Restaurateurs in all five boroughs have taken up the challenge with gusto. We see them everywhere: chairs, tables, planters, partitions, tropical plants and flowers, big colorful umbrellas. All are creating a fresh, fun and welcoming atmosphere — which is exactly what we need after the past three-plus months we’ve endured.
And New Yorkers have responded. They’ve settled in these new digs as if they had the same storied history as their Parisian or Roman counterparts. They are ordering food and drink, their masks down for a minute, and it seems that this new program might do just what it was designed to do: Save businesses from the bankruptcy that was looming following long months without customers. Summer looks like it will not be a failure after all.
But beyond the immediate economic need, I say: Don’t take this wonderful program away. I’ve seen it in and around the district I serve, Manhattan’s Fifth Avenue, and our city’s streets have been made immeasurably better by the addition of these new seating and service spaces. I believe that the city should extend the temporary regulation and make it a recurring event, every year for the warm season, maybe from Memorial Day until the waning days of October.
There is no reason why we should not enjoy our streets as Europeans have for generations, and following this extraordinary experiment, we know now just how suited our city is to this new way of life.
While it is too soon yet to know much about the exact impact of the initiative, my guess is that aggregate sales tax on meals and drinks more than compensates for the loss of parking revenue the city would earn otherwise. Besides, there are plenty of indirect and intangible benefits the program is creating.
First: Right out of Jane Jacobs’s playbook on “eyes on the street,” the light and inherent socialization created by the terraces make streets feel tangibly safer for people such as my teenage daughters, who now are much more comfortable walking home in the evening.
The physical presence of the various elements of the terraces — planters, umbrellas, lush greenery — also augment the visual presence of the sidewalk into a driver’s field of vision and, as is well documented elsewhere, contribute to the slow-down of cars on local streets. This is particularly welcome now as lighter traffic has caused drivers to get in the habit of speeding up in recent months.

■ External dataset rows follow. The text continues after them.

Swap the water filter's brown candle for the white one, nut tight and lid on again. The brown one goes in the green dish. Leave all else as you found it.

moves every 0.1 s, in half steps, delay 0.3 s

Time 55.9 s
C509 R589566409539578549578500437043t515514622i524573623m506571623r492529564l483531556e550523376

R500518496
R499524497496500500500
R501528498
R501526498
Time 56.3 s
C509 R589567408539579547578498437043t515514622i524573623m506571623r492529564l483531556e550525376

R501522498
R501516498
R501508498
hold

And let’s not forget the people-watching. Now and always, people-watching is the city’s best outdoor activity, and New Yorkers are as fascinating to discover as anyone, anywhere. These new spaces finally give us the ability to do so from the comfort of our sidewalks.
One negative I will mention is the creeping habit by restaurants to incorporate loud sound systems onto sidewalks to complement their offerings. If a few get into it in a limited space, it is a race to the bottom, and quality of life will go down for residents. Amplified music should be excluded from the list of authorized activities.
However we look at it, the Big Apple is looking at a few hard years ahead. It will need all the advantages it can get to fight off the renewed luster the suburbs have gained in the last few months, and will likely retain for some time. Street life, messy, fun, colorful and never dull, is the one prize jewel that they can never hope to emulate. New York should do everything in its power to keep its streets as lively as they can be.